Determining the Ionization Constants of Organic Acids Using Fluorine Gauche Effects

Using NMR spectroscopy, the conformational studies of two fluoroethylsulfonamides (N-(2-fluoroethyl)-p-tolylsulfonamide (1) and N-(2-fluoroethyl)­trifluoromethanesulfonamide (2)) revealed that fluorine gauche effects are a function of ionization. While acids 1 and 2 exhibited gauche effects (with gauche populations of 87% and 92% in DMSO-d 6, respectively), their anions, on the other hand, preferred the anti conformer (with gauche populations of 35% and 55%, respectively).
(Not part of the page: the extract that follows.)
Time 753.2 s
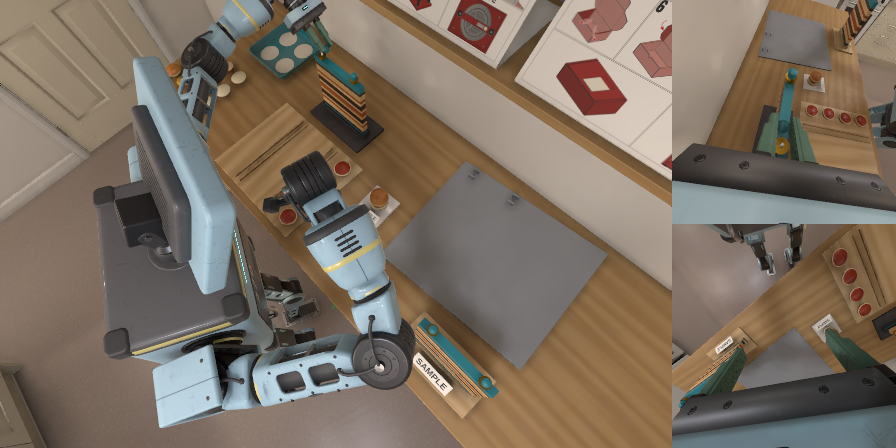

The ability of these compounds to undergo conformational changes as a function of ionization enabled their application as molecular probes (standards) for determining the acidity (pK a) of organic compounds in DMSO, which was achieved with the aid of the equation K rel = [(3 J AH – 3 J obs)/(3 J obs – 3 J A)]2, where K rel is the ratio of ionization constants of two acids (standard and test acids), 3 J AH and 3 J A are the proton–fluorine vicinal coupling constants of the standard acid and its anion, respectively, and 3 J obs represents the proton–fluorine vicinal coupling constant observed at the midpoint of an acid–base equilibrium. As a means of demonstrating its utility, this equation accurately calculated the ionization constants (K a) of several organic compounds in DMSO. Taking advantage of fluorine’s unique gauche effect as a strategy for molecular design has the potential to open a new frontier in structural chemistry.